A potential alternative solution to ensure homogeneity and continuity of data is represented by the use of climate reanalysis. In general, a climate reanalysis delivers a complete and consistent picture of the weather and climate of the past as close to reality as possible, by adopting a numerical weather prediction model to assimilate historical observations provided by different sources (satellite, in situ, etc) but not homogeneously distributed around the globe.
The data produced by the reanalysis are widely used and provide many kinds of information, not only about the atmosphere, such as temperature, wind and precipitation, but also about the ocean and the land surface.
Recently, the European Centre for Medium Range Weather Forecast (ECMWF) has released a new generation of reanalysis, acknowledged as ERA5, representing nowadays the most plausible description for current climate. It has a global coverage with a spatial resolution of ≃ 31 km and provide outputs at hourly scale since 1950 up to now. Such features make ERA5 suitable for a wide range of applications such as analyzing the past climate, monitoring climate change, research, education, policy making and business, in sectors such as renewable energy and agriculture. Despite the authoritative relevance of ERA5, its coarse resolution could prevent a reliable adoption for characterizing localized events (e. g., extreme precipitation) especially in complex areas (e.g., mountain or urban environments), confirming the need for highly localized data.
Based on this state-of-the-art, a study recently published on Weather and Climate Extremes led by the CMCC Foundation present a new hourly high-resolution (i.e., at ≃2.2 km) precipitation dataset, labelled as ERA5@2km, obtained by dynamically downscaling ERA5 reanalysis over 20 European cities for the recent past thirty years (1989–2018), with the ambition support the Disaster Risk Reduction (DRR) community involved in pluvial flood risk assessment by providing a basis for impact analysis at city scale, in terms of extreme hourly precipitation.
“The great added value of our reanalysis-based dataset”, explains Alfredo Reder, CMCC scientist at the REgional Models and Hydrogeological Impacts (REMHI) Research Division, “is the high resolution at 2 km reached that it’s particularly suitable in the view of deriving precipitation characteristics at city scale or at the event scale. ERA5 represents a good reference for general mean statistics (e.g., spatial pattern of annual precipitation, multi-year cycle of monthly precipitation); however, its coarser resolution tends to generate a smoothing of extreme precipitation. ERA5@2km overcomes this constraint by providing a reliable suite of extreme precipitation values for city analyses. A climate dataset such as ERA5@2km may also be a relevant tool to support adaptation strategies and risk assessment.”
“We are so proud of this result, requiring a considerable computational effort (almost two years of simulations)”, comments Paola Mercogliano, REMHI Division Director. “Our study demonstrated the importance of our very high-resolution reanalysis-based climate simulation, at the European level and for different climate conditions. Reanalysis (-based) datasets can indeed fill observational gaps, still existing in wide areas.”

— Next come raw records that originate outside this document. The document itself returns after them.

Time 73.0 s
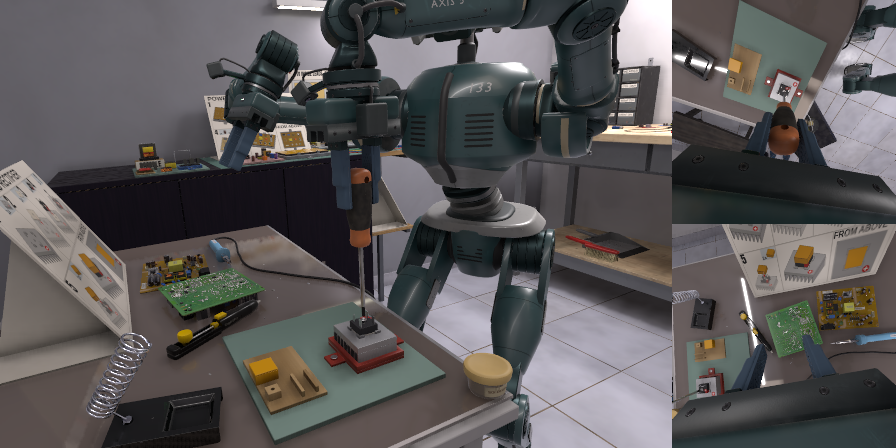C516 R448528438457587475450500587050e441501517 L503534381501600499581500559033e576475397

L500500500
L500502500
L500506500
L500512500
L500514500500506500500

The study evaluates the reliability of this new precipitation dataset for spatial patterns, trends, and extreme values. The evaluation is performed by making use of a set of available high-resolution observational datasets (comparable in terms of spatial and temporal resolution) for a subset of cities (i.e., London, Cologne, and Milan), analysing multiple features of interest such as mean spatial pattern of annual precipitation, multi-year cycle of monthly precipitation, multi-year cycle of hourly precipitation for summer season, and annual maximum hourly precipitation. “Such an evaluation”, adds Alfredo Reder, “provides a clearer understanding about the added value of very high-resolution dynamical downscaling reanalysis, such as ERA5@2km, in terms of localization and magnitude of precipitation events at urban scale confirming its potential importance for the assessment of extreme atmospheric events (such as heavy precipitations). The reliability and coherence of precipitation data provided by ERA5@2km at city scale were validated by the use of high-resolution observational precipitation datasets available over different areas at hourly scale; if our simulations were able to capture and describe the climate of the cities for which observational data were available, we can therefore imagine to apply our dataset even in areas outside the European Union, for which monitoring networks are still poor.”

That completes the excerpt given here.